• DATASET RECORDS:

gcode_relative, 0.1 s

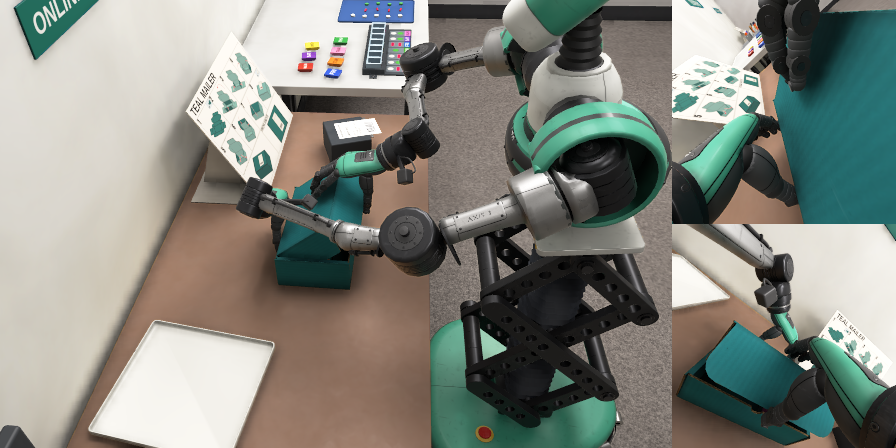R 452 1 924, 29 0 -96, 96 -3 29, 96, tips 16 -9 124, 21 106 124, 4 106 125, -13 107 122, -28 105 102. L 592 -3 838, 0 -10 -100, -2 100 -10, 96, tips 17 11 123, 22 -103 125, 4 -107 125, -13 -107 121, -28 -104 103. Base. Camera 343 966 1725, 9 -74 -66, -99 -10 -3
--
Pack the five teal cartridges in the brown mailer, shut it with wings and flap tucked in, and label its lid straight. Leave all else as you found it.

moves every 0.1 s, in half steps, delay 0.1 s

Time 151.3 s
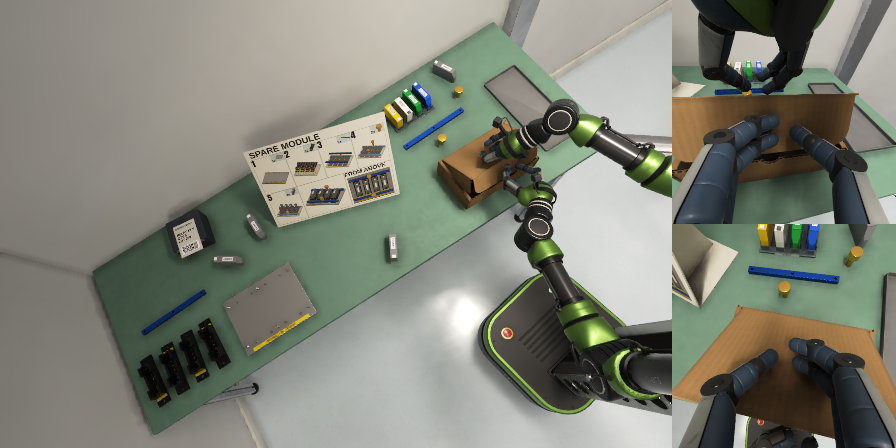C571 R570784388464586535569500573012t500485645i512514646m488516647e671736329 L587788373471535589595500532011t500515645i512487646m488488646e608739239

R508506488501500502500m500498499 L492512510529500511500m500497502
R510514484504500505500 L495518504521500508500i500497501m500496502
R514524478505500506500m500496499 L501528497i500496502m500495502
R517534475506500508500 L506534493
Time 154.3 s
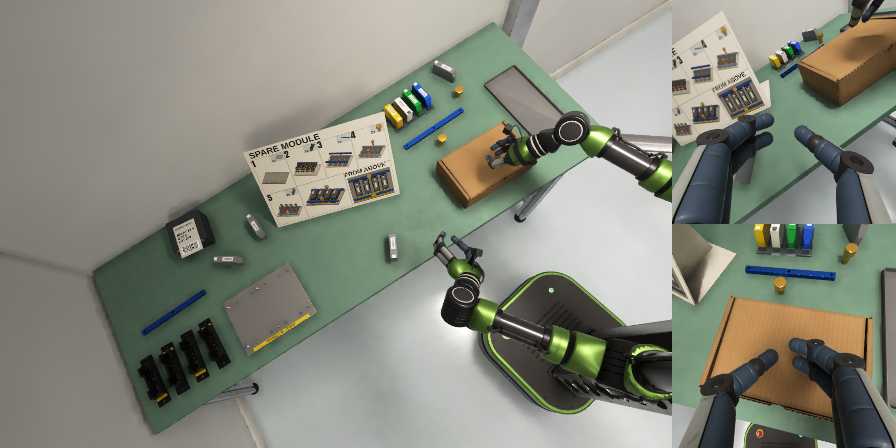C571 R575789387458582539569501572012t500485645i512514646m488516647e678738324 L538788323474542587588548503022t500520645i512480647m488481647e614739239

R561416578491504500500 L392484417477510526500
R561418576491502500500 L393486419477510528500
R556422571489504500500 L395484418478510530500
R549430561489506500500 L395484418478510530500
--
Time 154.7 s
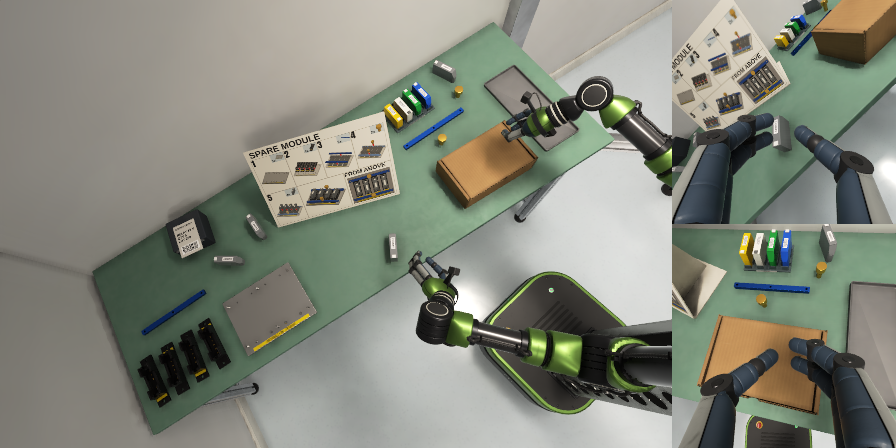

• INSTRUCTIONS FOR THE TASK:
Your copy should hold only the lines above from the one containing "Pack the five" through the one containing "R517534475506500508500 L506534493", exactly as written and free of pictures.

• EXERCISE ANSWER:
Pack the five teal cartridges in the brown mailer, shut it with wings and flap tucked in, and label its lid straight. Leave all else as you found it.

moves every 0.1 s, in half steps, delay 0.1 s

Time 151.3 s
C571 R570784388464586535569500573012t500485645i512514646m488516647e671736329 L587788373471535589595500532011t500515645i512487646m488488646e608739239

R508506488501500502500m500498499 L492512510529500511500m500497502
R510514484504500505500 L495518504521500508500i500497501m500496502
R514524478505500506500m500496499 L501528497i500496502m500495502
R517534475506500508500 L506534493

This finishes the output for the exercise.